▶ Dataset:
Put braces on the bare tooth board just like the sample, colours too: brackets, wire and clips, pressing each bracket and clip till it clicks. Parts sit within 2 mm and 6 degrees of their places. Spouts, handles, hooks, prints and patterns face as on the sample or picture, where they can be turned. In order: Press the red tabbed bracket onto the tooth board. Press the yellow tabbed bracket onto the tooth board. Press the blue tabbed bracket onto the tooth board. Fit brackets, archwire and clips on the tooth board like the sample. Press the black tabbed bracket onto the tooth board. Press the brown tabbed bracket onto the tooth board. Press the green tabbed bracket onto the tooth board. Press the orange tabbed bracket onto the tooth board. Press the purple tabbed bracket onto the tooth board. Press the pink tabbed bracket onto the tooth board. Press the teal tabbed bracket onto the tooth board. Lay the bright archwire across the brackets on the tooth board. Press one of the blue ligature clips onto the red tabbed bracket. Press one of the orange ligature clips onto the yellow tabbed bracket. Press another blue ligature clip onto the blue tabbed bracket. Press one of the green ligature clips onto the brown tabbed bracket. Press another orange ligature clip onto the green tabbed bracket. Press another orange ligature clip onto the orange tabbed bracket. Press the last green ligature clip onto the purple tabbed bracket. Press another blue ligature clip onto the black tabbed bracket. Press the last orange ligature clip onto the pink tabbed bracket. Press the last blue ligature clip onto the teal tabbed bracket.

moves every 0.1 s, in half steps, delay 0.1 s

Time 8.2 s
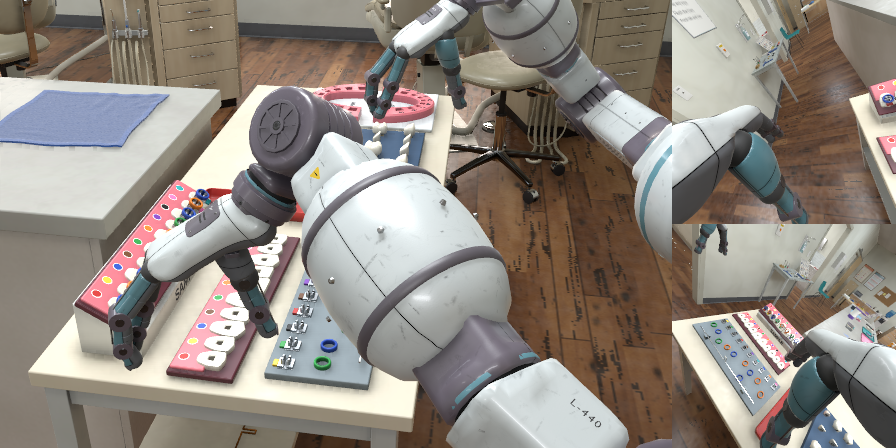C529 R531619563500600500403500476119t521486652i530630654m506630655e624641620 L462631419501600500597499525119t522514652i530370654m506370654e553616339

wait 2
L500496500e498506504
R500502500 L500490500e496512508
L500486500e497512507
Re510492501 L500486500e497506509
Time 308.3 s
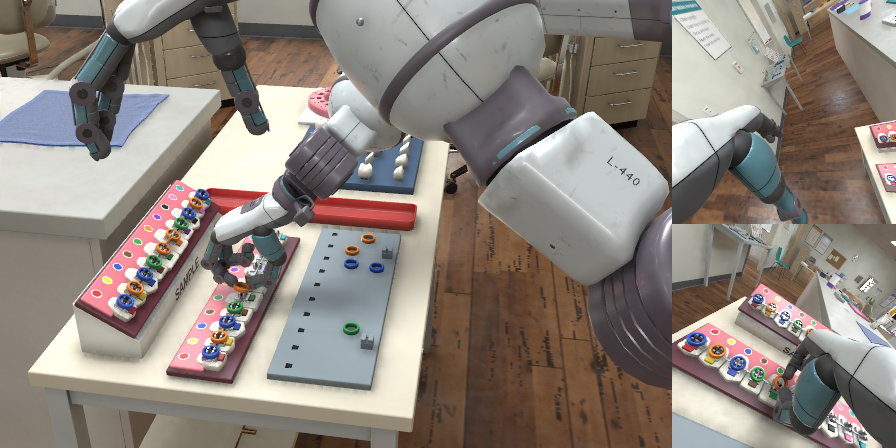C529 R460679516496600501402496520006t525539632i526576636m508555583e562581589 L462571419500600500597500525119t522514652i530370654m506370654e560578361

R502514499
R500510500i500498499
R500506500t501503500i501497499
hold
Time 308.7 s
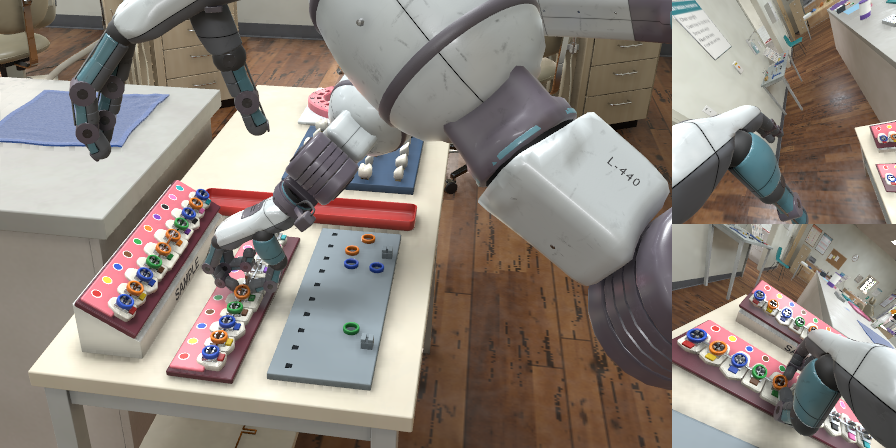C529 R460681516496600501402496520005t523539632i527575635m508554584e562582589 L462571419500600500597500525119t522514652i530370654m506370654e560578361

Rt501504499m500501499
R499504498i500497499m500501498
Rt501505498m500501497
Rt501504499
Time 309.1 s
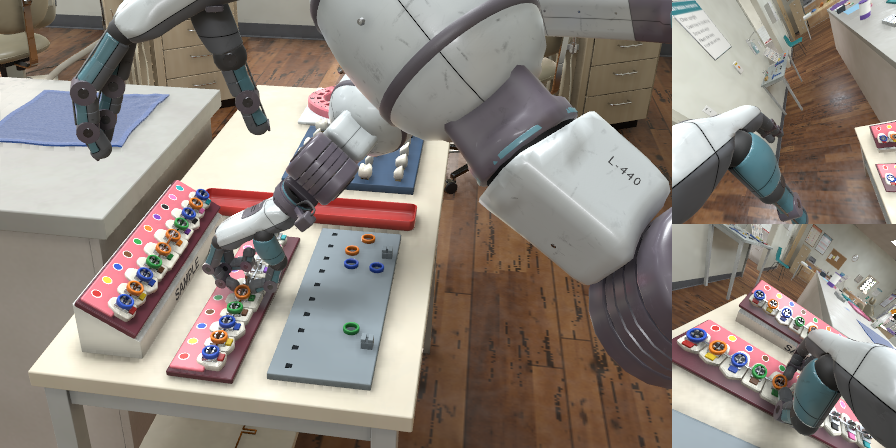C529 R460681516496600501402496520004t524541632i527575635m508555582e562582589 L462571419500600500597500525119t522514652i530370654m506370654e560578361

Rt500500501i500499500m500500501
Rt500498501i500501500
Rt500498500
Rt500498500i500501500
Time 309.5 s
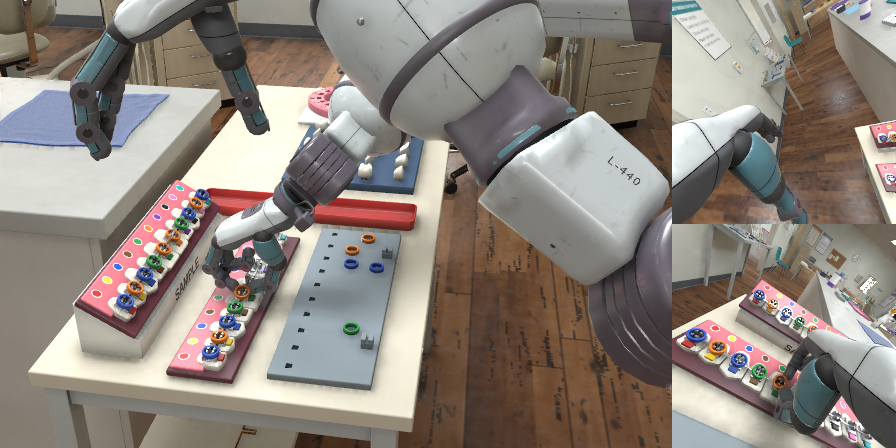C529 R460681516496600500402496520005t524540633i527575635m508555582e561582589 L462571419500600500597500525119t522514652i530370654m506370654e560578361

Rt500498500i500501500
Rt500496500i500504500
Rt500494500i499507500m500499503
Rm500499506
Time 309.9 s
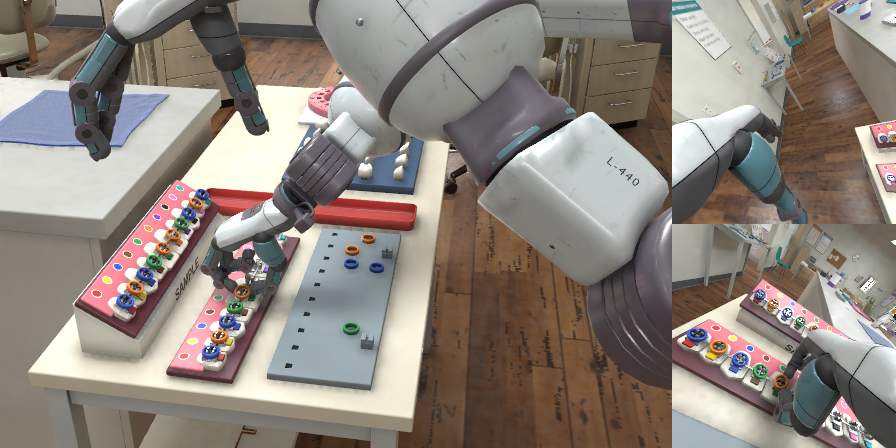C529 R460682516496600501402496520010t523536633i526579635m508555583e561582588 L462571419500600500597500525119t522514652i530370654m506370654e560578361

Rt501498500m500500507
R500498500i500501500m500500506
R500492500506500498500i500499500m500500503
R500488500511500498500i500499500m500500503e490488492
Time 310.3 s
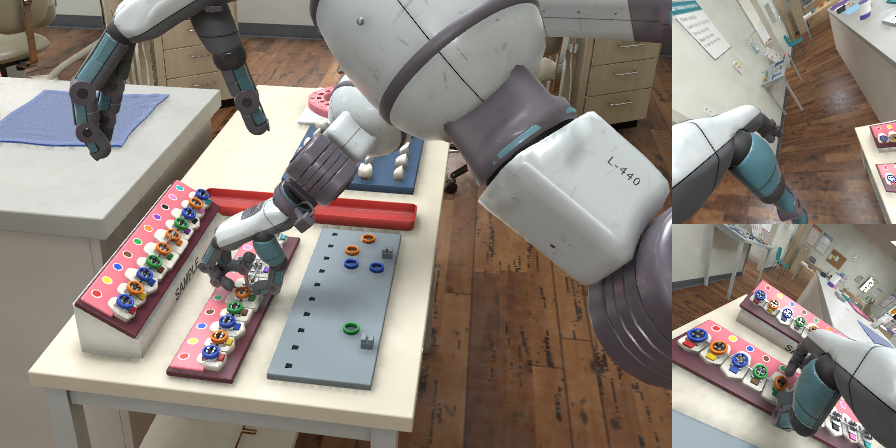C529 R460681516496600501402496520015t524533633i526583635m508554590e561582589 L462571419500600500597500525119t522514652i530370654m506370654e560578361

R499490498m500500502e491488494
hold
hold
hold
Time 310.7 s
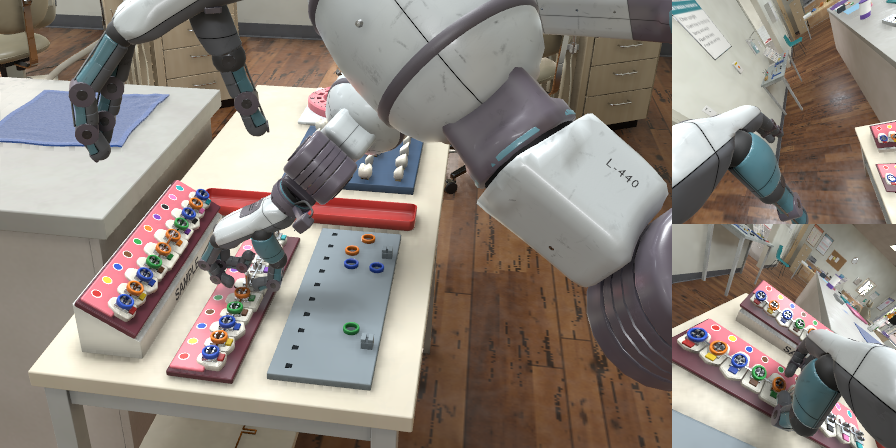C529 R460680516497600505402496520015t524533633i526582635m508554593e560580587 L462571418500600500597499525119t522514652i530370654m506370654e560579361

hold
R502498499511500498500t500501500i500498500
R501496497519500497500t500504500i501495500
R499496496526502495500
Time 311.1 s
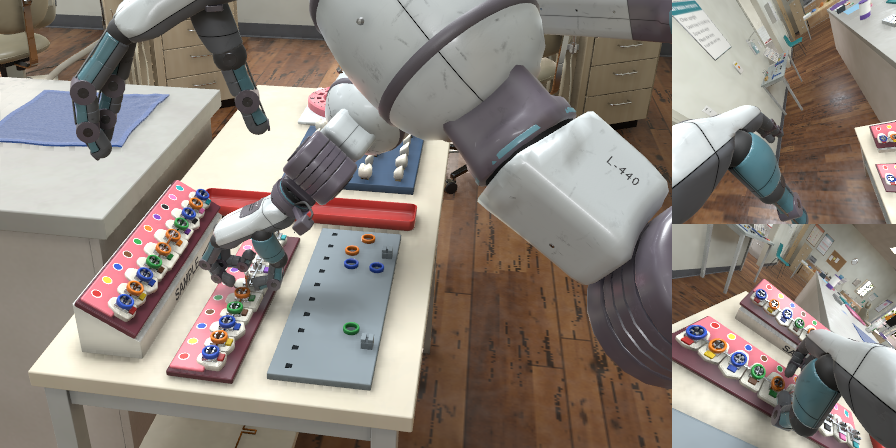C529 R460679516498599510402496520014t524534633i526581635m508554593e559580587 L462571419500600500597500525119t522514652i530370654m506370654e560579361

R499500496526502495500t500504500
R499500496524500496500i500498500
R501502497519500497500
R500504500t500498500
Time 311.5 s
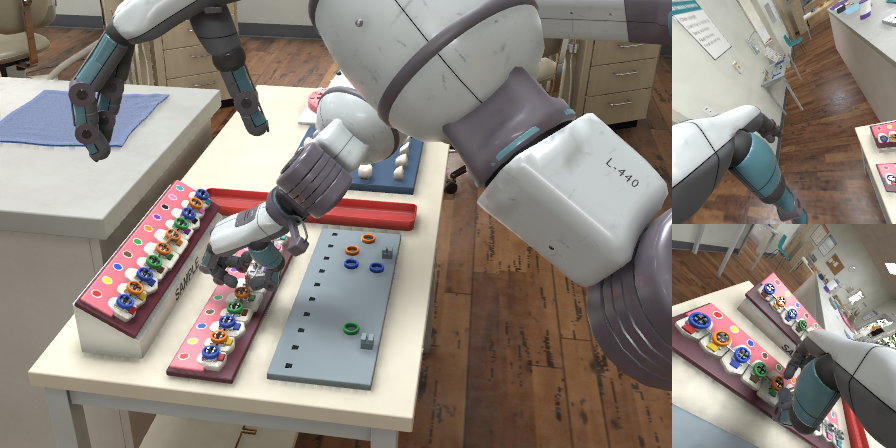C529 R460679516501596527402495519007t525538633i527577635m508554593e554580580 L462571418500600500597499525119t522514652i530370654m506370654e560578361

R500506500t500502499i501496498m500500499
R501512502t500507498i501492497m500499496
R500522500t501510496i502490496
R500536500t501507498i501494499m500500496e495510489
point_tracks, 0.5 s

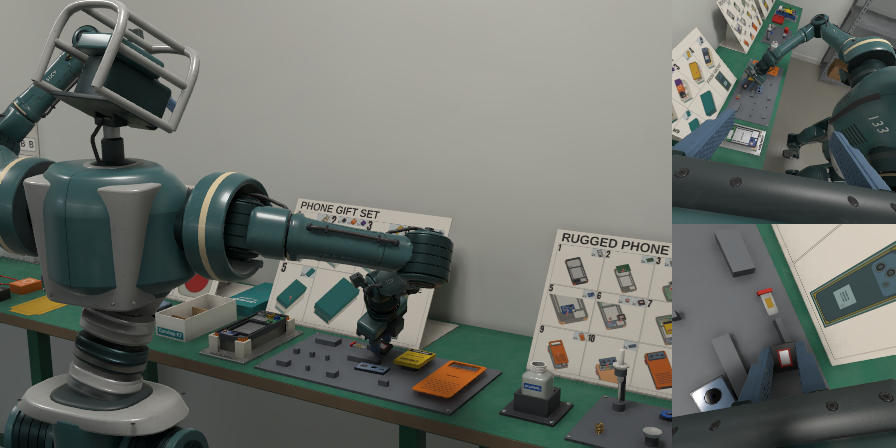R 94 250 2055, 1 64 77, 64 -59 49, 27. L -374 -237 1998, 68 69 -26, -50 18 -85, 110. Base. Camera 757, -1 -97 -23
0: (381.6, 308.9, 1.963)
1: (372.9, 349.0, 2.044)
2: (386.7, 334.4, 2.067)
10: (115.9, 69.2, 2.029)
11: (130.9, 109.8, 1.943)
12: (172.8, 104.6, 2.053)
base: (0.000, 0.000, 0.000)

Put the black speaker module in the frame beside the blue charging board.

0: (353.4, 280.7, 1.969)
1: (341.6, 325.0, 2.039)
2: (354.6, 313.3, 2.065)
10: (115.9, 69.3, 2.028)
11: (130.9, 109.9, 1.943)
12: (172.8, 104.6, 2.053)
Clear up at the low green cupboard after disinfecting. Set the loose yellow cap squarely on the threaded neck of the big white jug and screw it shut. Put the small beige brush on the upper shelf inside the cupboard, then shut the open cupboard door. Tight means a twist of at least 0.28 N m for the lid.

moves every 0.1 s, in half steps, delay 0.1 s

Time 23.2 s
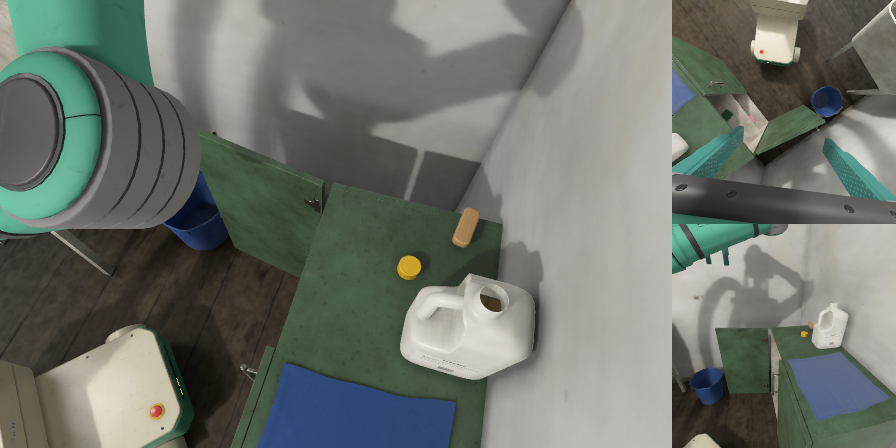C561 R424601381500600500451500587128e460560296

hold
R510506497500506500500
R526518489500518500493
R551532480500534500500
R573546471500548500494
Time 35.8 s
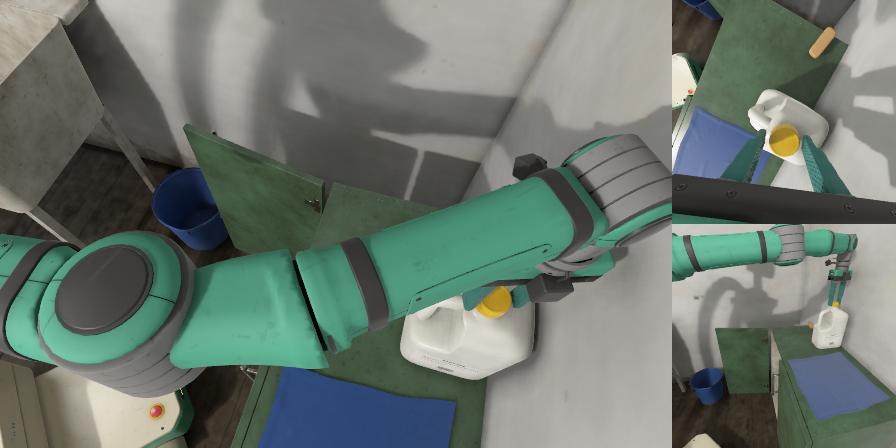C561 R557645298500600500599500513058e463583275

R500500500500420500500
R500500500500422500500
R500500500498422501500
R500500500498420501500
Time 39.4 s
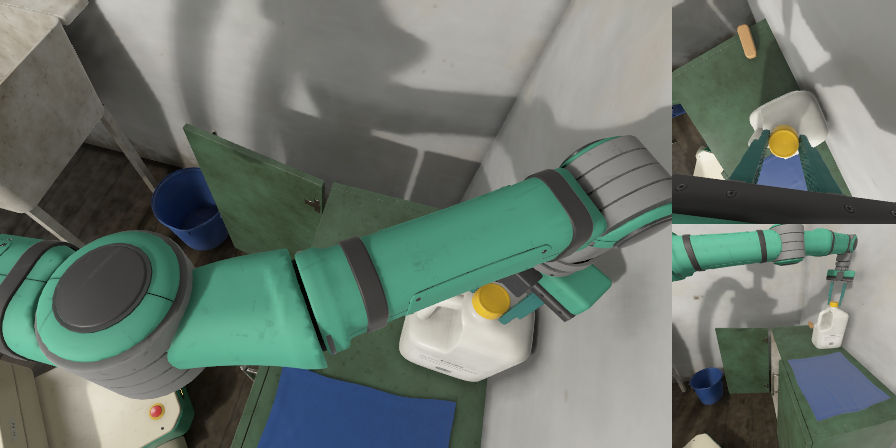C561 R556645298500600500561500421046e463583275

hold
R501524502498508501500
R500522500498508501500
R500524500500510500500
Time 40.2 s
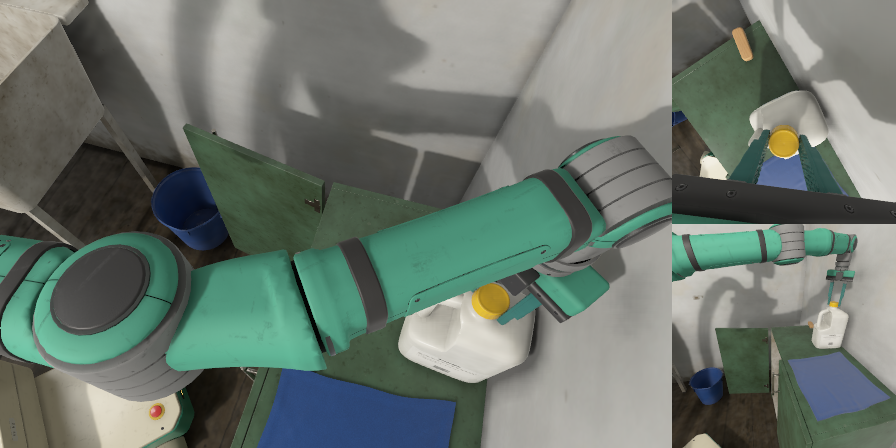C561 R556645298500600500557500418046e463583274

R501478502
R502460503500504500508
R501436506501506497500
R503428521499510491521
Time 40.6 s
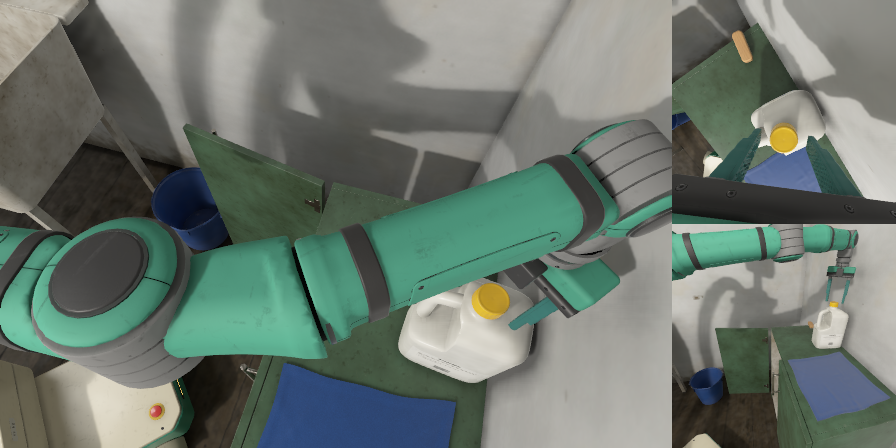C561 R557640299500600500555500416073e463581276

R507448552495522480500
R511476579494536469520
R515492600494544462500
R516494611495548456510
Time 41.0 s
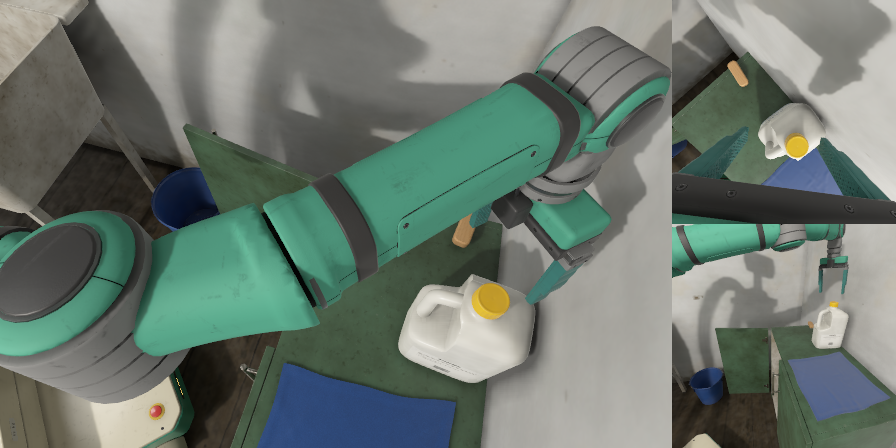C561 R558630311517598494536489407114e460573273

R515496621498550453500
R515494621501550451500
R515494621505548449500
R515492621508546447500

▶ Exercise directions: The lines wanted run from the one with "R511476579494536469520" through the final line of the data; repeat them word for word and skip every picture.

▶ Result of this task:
R511476579494536469520
R515492600494544462500
R516494611495548456510
Time 41.0 s
C561 R558630311517598494536489407114e460573273

R515496621498550453500
R515494621501550451500
R515494621505548449500
R515492621508546447500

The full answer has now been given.